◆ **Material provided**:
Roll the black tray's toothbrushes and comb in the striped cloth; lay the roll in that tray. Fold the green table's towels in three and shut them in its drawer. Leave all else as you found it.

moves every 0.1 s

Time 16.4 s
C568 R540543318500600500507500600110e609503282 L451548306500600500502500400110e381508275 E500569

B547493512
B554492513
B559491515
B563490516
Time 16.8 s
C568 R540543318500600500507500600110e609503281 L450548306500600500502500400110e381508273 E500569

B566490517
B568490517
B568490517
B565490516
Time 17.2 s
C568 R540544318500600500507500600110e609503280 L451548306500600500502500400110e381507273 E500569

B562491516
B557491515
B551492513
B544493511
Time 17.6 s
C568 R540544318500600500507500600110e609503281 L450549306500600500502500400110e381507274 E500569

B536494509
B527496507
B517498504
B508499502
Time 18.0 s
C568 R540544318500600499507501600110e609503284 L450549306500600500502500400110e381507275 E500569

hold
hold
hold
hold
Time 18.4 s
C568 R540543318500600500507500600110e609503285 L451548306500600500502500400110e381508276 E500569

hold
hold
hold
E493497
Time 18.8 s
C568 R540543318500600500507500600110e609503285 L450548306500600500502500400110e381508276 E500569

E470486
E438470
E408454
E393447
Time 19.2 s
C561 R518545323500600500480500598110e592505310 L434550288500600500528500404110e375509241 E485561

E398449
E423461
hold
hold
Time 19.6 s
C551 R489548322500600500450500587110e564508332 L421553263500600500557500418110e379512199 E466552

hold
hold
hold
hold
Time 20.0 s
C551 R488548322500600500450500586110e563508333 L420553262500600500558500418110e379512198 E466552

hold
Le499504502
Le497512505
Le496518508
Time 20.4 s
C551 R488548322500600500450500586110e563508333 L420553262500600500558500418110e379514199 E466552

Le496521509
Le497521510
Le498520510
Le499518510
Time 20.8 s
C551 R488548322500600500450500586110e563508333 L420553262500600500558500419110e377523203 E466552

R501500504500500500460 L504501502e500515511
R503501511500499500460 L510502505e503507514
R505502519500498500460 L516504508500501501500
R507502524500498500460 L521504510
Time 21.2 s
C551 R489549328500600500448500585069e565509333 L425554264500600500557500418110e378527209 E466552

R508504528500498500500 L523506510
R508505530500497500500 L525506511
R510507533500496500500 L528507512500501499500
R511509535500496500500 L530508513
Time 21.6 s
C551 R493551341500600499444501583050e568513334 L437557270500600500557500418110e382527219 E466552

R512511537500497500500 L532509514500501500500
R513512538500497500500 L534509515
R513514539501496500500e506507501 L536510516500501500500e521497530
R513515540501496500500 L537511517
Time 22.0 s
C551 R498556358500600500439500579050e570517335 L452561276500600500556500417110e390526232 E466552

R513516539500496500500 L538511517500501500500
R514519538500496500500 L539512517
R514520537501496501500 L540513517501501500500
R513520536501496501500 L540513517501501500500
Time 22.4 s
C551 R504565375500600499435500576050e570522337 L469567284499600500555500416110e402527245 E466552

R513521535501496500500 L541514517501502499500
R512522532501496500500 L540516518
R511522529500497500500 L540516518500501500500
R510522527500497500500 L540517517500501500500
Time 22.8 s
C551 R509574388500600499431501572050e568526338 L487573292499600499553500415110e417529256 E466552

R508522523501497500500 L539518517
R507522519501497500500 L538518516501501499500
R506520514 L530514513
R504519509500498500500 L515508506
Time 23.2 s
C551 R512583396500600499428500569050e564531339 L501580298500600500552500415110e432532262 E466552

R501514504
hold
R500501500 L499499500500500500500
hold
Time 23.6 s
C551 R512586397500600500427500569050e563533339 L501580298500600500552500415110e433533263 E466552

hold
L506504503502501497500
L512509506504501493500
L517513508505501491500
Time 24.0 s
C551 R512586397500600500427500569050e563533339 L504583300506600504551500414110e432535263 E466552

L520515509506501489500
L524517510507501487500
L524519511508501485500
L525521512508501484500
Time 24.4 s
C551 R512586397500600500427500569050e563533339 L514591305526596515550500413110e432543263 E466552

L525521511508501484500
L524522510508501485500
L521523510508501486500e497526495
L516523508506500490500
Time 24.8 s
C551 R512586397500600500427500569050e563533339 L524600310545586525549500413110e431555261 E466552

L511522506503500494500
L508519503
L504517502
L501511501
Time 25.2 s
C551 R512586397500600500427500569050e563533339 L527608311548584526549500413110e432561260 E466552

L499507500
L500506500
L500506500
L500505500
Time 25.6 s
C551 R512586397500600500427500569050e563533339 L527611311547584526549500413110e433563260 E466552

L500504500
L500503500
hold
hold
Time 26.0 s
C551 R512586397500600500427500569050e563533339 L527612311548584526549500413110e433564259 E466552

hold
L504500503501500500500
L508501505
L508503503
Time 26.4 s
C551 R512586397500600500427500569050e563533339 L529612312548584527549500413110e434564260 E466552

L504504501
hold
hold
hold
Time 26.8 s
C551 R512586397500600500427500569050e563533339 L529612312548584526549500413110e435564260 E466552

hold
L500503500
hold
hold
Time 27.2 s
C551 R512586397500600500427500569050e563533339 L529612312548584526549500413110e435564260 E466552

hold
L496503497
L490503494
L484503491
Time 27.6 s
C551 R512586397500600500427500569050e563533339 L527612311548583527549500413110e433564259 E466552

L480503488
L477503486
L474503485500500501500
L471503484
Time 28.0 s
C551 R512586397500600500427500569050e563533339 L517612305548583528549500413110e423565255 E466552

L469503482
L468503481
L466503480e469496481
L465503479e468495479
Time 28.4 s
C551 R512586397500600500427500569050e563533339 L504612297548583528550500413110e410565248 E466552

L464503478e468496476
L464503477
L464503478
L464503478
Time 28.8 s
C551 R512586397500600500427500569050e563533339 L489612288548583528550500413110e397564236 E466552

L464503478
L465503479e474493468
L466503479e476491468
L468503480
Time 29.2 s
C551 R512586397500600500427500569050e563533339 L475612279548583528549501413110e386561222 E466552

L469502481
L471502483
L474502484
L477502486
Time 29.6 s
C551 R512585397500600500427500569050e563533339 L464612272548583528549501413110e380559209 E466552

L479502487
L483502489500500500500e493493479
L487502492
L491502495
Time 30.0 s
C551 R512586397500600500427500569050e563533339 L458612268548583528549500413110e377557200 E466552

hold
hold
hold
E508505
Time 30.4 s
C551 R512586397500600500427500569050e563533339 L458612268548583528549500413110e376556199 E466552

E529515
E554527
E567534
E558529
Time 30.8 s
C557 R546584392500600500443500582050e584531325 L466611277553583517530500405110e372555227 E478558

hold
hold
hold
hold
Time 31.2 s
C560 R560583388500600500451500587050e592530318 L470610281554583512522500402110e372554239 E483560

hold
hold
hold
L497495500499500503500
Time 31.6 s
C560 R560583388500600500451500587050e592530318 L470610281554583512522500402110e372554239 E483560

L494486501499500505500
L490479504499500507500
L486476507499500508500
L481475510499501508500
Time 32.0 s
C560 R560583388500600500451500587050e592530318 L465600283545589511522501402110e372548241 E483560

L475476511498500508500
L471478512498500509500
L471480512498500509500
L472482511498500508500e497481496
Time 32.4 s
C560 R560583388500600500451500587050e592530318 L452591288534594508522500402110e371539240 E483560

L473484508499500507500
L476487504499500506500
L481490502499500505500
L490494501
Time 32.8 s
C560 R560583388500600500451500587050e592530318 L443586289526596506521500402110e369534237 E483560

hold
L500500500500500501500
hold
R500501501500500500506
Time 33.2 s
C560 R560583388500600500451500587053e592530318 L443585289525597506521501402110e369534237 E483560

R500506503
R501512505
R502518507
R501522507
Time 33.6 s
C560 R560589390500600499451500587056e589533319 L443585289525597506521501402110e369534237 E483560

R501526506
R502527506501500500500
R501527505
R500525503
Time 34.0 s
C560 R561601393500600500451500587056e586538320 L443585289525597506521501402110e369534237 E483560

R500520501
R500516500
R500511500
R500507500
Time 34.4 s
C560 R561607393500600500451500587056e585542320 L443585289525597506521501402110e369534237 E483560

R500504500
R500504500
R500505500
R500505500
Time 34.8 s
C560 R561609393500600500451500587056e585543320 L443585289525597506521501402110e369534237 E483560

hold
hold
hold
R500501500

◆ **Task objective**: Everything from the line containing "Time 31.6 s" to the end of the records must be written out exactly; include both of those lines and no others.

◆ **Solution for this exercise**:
Time 31.6 s
C560 R560583388500600500451500587050e592530318 L470610281554583512522500402110e372554239 E483560

L494486501499500505500
L490479504499500507500
L486476507499500508500
L481475510499501508500
Time 32.0 s
C560 R560583388500600500451500587050e592530318 L465600283545589511522501402110e372548241 E483560

L475476511498500508500
L471478512498500509500
L471480512498500509500
L472482511498500508500e497481496
Time 32.4 s
C560 R560583388500600500451500587050e592530318 L452591288534594508522500402110e371539240 E483560

L473484508499500507500
L476487504499500506500
L481490502499500505500
L490494501
Time 32.8 s
C560 R560583388500600500451500587050e592530318 L443586289526596506521500402110e369534237 E483560

hold
L500500500500500501500
hold
R500501501500500500506
Time 33.2 s
C560 R560583388500600500451500587053e592530318 L443585289525597506521501402110e369534237 E483560

R500506503
R501512505
R502518507
R501522507
Time 33.6 s
C560 R560589390500600499451500587056e589533319 L443585289525597506521501402110e369534237 E483560

R501526506
R502527506501500500500
R501527505
R500525503
Time 34.0 s
C560 R561601393500600500451500587056e586538320 L443585289525597506521501402110e369534237 E483560

R500520501
R500516500
R500511500
R500507500
Time 34.4 s
C560 R561607393500600500451500587056e585542320 L443585289525597506521501402110e369534237 E483560

R500504500
R500504500
R500505500
R500505500
Time 34.8 s
C560 R561609393500600500451500587056e585543320 L443585289525597506521501402110e369534237 E483560

hold
hold
hold
R500501500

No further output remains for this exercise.